Oleh : Nay Nur’ain (Pimpinan Perusahaan Aktualita Mediatama Group)
Suarabotim.com _ Kondisi hukum di Indonesia bisa dibilang tidak baik-baik saja bahkan mendekati darurat. Pola presiden terpilih Prabowo Subianto – Gibran Raka Buming Raka menciptakan koalisi gemuk adalah hal yang perlu di khawatirkan. Romo Magnis pernah berpesan, jika Indonesia tidak memiliki partai oposisi, maka perlahan demokrasi di negeri ini akan sirna. Mengingat, koalisi gemuk seakan diciptakan merambah sampai ke Pilkada 2024.
Sebagai pelayan partai, ada beberapa Calon Bupati dan Gubernur yang memiliki elektabitas diatas rata-rata namun dipaksa tak berkutik karena adanya campur tangan elit. Pilkada 2024 yang terjadi di Indonesia seolah sudah ditentukan siapa pemenangnya.

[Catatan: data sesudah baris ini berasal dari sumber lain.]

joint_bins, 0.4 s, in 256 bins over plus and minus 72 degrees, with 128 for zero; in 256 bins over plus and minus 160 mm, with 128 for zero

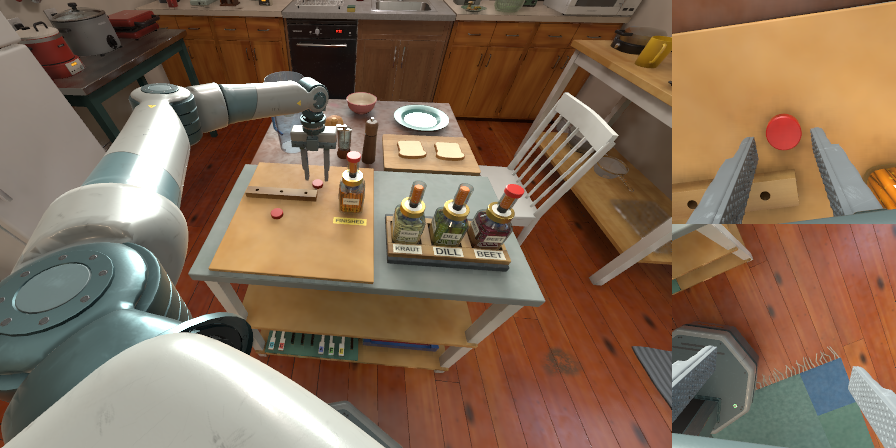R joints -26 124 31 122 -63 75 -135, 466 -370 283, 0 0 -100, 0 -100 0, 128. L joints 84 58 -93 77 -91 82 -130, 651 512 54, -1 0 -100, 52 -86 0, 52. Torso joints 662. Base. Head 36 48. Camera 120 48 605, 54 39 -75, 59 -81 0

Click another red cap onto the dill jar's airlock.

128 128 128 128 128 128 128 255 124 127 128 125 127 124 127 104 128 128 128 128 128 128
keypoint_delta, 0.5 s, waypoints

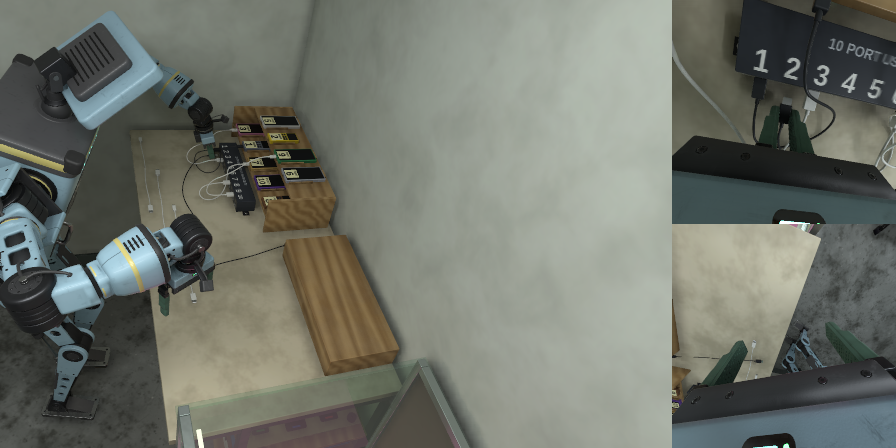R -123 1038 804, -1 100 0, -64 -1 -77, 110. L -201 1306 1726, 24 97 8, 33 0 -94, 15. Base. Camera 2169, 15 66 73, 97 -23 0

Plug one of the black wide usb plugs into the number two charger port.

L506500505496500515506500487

Dengan situasi seperti ini, dengan terciptanya koalisi gemuk di Pilkada memiliki pengaruh besar terhadap tatanan hukum diwilayah tersebut. Bukan tidak mungkin, campur tangan kalangan elit dalam ranah hukum akan menjadi peran penting dalam menentukan suatu keputusan. Dan yang paling mengerikan adalah tidak didengarnya suara-suara rakyat, semua keputusan berada dikalangan elit dan mereka yang berkuasa.
Seperti hal yang terjadi di Kabupaten Bogor. Kabupaten Bogor yang merupakan wilayah Ring 1 dengan adanya putra mahkota di wilayah Bojong Koneng, Babakan Madang, Kabupaten Bogor seolah mengharuskan turunan dari partai tersebut menjadi penguasa diwilayah . Dengan dipasangkannya Rudy Susmato-Ade Jaro sempat menjadi gejolak dan pertanyaan publik. Mengingat, elektabilitas Jaro Ade jauh diatas Rudy Susmanto.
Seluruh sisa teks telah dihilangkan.